Ben Left His Mac on the Airport Bus

Ben is a sales guy. He works for a Centrify customer.

Ben’s very good at his job, which means he’s focused on sales. It also means he’s not focused on details like where he parks his rental car, or his hotel room number, or where he leaves his computer.

Ben recently was on his way home from a great sales call in another city. He finished up with the customer, was very happy about the progress.

While on the airport shuttle bus, he jumps on a conference call.

He stays on the conference call the whole time he’s on the shuttle bus. He gets off the bus, checks in, walks through security (puts the active phone call through the x-ray machine), boards the plane, sits in his seat, and stays on the conference call until the last very second when the flight attendant asks him to turn off his phone.

As he was putting his nearly dead iPhone into his carry-on bag, he realized that he’d left his Mac laptop computer on the airport shuttle bus.

The airplane door closes, plane starts pushing back from the gate. Ben is offline and his computer is now missing. For the next 6 hours he will be heading far, far away from his computer.

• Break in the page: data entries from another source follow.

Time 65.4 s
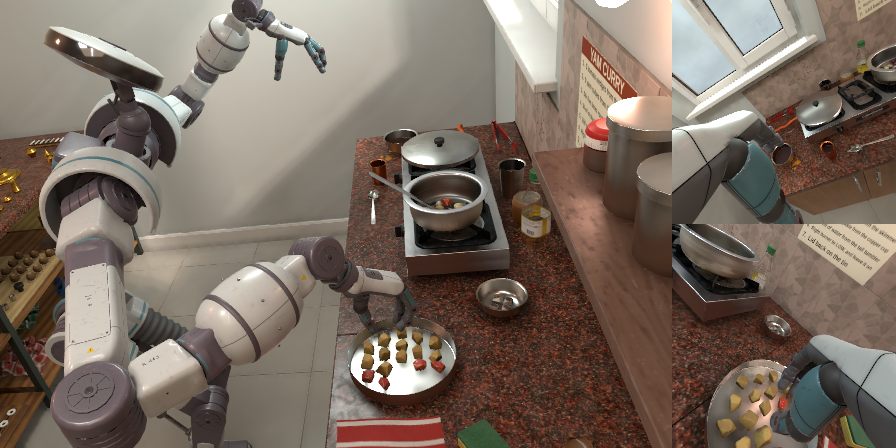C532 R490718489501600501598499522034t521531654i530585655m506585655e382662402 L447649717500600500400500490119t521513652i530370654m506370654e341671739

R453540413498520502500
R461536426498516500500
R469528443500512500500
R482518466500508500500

It contains the corporate sales forecast, all of his email, a number of confidential customer and corporate documents, and the product roadmap for the next two years. Fortunately, it has a username and password requirement (enforced by Centrify). In addition, Apple’s Filevault II is turned on, so the disk is encrypted.

Ben remembers what to do in this case. He’s glad he was paying attention during the employee training.

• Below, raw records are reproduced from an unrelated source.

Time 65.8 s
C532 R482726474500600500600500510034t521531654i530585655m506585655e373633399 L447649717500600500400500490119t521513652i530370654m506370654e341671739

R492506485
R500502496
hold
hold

When the plane gets to 10,000 feet and the on-board WiFi is activated, Ben uses his nearly dead iPhone to connect to the WiFi (he pays the $19 airplane fee), and manages to send a message off to his IT helpdesk. (He’s gonna put the WIFI charge on his expense report.)

“Hi, I’ve left my Mac laptop behind, can you please lock it remotely.”

45 seconds later, the IT helpdesk person opens the trouble ticket, reads the request, and calmly opens the Centrify Identity Service portal.

He goes to the “Devices” menu, and enters the search string for Ben’s name and see’s his Mac listed in the Portal.

He selects it and then chooses “Lock Device” from the “Actions” menu.

Screen Shot 2015-06-15 at 11.31.38 AM

He is prompted for a random six character passcode which will be used to lock the Mac.

Mac lock screen

This activates Apple’s Lost Mode and will immediately lock the machine when it comes online on any network.

Anyone accessing the device will immediately be prompted for the six character passcode. The Mac can not be accessed without this code.

System Lock screenshot

After locking the Mac, the IT Helpdesk person gets up from his desk and goes to the locked room where IT keeps the spare computers. He goes over to the secret Whiteboard Wall of Shame where they keep the list of employees who cause the most problems for IT. (Yes, IT helpdesks have this list.)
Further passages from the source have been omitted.